Jumat, 11 Maret 2016

Justru Publik yang Melayani

Justru Publik yang Melayani

Amzulian Rifai ;  Ketua Ombudsman Republik Indonesia
                                                  KORAN SINDO, 07 Maret 2016

                                                                                                                                                           
                                                                                                                                                           

Jangan marah jika saya harus mengatakan, di antara pegawai pemerintah yang sudah bergaji layak ada yang tega mengkhianati profesinya.
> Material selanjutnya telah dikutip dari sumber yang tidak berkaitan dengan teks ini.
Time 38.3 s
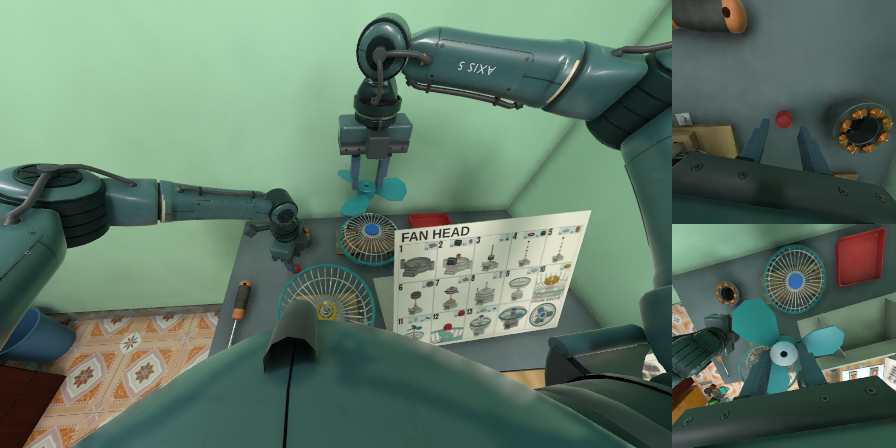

Sebagian (kecil) mereka tertangkap menerima suap demi memenuhi pola hidup konsumtif. Tertangkap tangannya oknum pejabat MA (bukan hakim) beberapa waktu lalu ketika menerima suap Rp 400 juta hanya contoh kecil dari praktik suap yang sudah membudaya. Penyelenggara negara dan pemerintahan itu ada untuk melayani berbagai kebutuhan masyarakat agar tercipta kesejahteraan mereka.

Dalam ilmu negara, kesepakatan mendirikan negara itu agar institusi ini, melalui berbagai alat kelengkapannya, hadir memenuhi berbagai kebutuhan warga negara tanpa sikap diskriminatif, apalagi berperilaku koruptif. Peringkat pelayanan publik Indonesia masih tergolong jelek. Setiap tahun Indonesia disurvei oleh Bank Dunia, dari 180 negara yang disurvei Indonesia berada di urutan ke-109 pada Oktober 2015 lalu. Presiden Jokowi memerintahkan pihak terkait agar peringkat pelayanan publik Indonesia meningkat ke posisi dua digit.
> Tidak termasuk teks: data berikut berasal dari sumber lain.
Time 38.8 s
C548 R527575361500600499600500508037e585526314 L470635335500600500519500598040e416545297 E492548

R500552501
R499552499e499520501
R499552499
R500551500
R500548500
Pemerintah dan parlemen juga telah menerbitkan Undang-Undang Nomor 29/2009 tentang Pelayanan Publik. Langkah ini sebagai jaminan dari negara bahwa pelayanan publik yang prima menjadi prioritas. Ketentuan ini juga mengatur bagaimana standar umum penyelenggara negara dan pemerintahan untuk memastikan aparatur negara berubah dari “pelayan negara” menjadi “pelayan masyarakat.” Sayangnya, di banyak tempat di negeri ini malah yang terjadi justru publik yang melayani sebagian oknum pegawai negara.

Memang sebagian di antaranya, termasuk para kepala daerah, sudah ada juga yang berubah mentalnya sebagai pelayan masyarakat, namun perubahan itu belum menyeluruh. Malah bersifat sporadis saja.

Publik yang Melayani

Jika kita berbicara publik, masyarakat luas, gambaran apakah publik yang dilayani atau malah penyelenggara pemerintahan yang minta dilayani dengan memperhatikan tempat-tempat di mana terjadi interaksi rutin di antara keduanya? Mungkin di tempat-tempat pengurusan izin, penerbitan surat keterangan, sertifikat tanah, atau pelayanan-pelayanan umum lainnya.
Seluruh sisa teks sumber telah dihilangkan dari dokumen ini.